Drafted with technical assistance from the World Bank and the IMF, the new bankruptcy law is expected to be submitted to Parliament by end-June 2016.
“It will incorporate best international practices, simplify the existing framework, allow for expedited approval of reorganization plans, and protect the economic and governance rights of secured and unsecured creditors,” the government says.
“The bankruptcy law, which is still being consulted among state institutions, focuses on debtor companies, not to take them out of the market as bankrupt, but to give them the opportunity to pay off debts and repay creditors,” says Klajdi Mati, the bankruptcy director at the justice ministry.
Lengthy bankruptcy procedures are one of the main concerns for the business community. The average duration of insolvency proceedings in Albania is 2 years while the cost of the proceedings, calculated as a percentage of the estate’s values is estimated at 10 percent, according to the latest Doing Business report published by the World Bank. Albania ranked 42nd out 189 countries in resolving insolvency in the 2016 Doing Business report, losing 2 places from the previous report.

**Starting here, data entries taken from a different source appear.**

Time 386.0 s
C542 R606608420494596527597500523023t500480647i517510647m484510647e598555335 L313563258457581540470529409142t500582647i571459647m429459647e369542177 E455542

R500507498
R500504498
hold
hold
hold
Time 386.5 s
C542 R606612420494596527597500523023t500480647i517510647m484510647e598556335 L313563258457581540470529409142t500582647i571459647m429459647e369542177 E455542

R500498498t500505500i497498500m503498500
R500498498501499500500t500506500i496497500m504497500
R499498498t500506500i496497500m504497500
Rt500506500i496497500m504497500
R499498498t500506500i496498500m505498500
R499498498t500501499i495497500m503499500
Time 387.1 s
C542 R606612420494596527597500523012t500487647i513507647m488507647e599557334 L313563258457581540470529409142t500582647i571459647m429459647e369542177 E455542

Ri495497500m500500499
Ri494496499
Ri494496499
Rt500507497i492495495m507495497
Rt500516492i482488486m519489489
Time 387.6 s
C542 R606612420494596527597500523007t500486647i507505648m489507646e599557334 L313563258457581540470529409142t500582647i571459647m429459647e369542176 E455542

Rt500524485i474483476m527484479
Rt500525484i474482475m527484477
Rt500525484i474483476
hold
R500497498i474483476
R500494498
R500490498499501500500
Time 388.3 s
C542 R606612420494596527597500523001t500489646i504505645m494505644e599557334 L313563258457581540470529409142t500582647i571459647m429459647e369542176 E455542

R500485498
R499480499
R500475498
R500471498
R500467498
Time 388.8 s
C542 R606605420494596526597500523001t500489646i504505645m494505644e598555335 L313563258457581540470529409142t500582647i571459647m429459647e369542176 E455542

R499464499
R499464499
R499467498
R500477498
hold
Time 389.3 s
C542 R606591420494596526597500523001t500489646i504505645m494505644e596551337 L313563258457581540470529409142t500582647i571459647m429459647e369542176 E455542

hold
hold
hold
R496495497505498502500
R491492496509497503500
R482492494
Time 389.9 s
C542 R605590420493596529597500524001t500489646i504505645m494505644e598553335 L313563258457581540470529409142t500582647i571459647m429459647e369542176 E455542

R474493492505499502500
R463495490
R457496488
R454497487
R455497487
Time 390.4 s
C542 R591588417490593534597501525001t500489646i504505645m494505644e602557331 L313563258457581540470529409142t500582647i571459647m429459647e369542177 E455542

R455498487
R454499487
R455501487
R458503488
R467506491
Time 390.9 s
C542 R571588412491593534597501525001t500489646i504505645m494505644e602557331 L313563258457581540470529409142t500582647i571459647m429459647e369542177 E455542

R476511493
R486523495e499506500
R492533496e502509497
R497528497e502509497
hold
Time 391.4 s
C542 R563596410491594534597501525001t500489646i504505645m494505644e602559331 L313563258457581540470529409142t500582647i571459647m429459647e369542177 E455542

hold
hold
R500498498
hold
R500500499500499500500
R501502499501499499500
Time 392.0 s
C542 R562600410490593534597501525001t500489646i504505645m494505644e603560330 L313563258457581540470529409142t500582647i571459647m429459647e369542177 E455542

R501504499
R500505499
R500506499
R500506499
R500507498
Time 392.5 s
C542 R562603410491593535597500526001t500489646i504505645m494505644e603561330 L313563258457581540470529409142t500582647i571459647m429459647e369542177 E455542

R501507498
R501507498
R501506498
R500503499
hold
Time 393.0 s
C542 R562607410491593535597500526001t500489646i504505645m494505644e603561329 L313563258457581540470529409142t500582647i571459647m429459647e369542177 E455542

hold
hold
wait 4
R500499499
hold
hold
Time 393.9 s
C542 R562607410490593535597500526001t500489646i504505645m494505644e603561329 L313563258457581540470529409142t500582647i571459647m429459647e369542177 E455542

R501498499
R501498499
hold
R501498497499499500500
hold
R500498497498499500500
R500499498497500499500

The new law along with the introduction of out-of-court procedures of debt restructuring improving collateral execution, amendments to the Civil Procedure Code to speed foreclosure procedures and debt collection are expected to further reduce non-performing loans and stimulate sluggish credit.
Further reducing the level of non-performing loans, currently at 17 percent from a peak level of 25 percent in mid-2014, is also considered key for the recovery of credit.
The new draft law has also extended the circle of monitoring entities not only within the scope of Bankruptcy Agency, the court of bankruptcy, the supervisor, also adding the role of the Prosecutor’s Office, of the High State Audit or that of the Supervisory Authorities of various sectors in the public interest.
The role of these entities pertains receiving information or verification of documents, court decisions, the plan of reorganization, of restructuring debt or transfers of the last three years of the entity before going bankrupt in order to avoid abuse or fraud in bankruptcy proceedings. The draft law provides that “… upon obtaining a copy of the decision to open bankruptcy proceedings, the prosecutor, in order to avoid abuse or fraud with the bankruptcy proceedings, verifies the transfers and the legal actions related to assets of the debtor and persons related to him/her, carried out at least during the last three years before the opening of insolvency proceedings”.
Regarding the debt restructuring through an extrajudicial agreement to be approved by the court, the draft law provides a set of provisions that envisage the reorganization alongside debt restructuring as part of an extrajudicial settlement through alternative dispute resolution, reaching an agreement that ought to be approved by the court.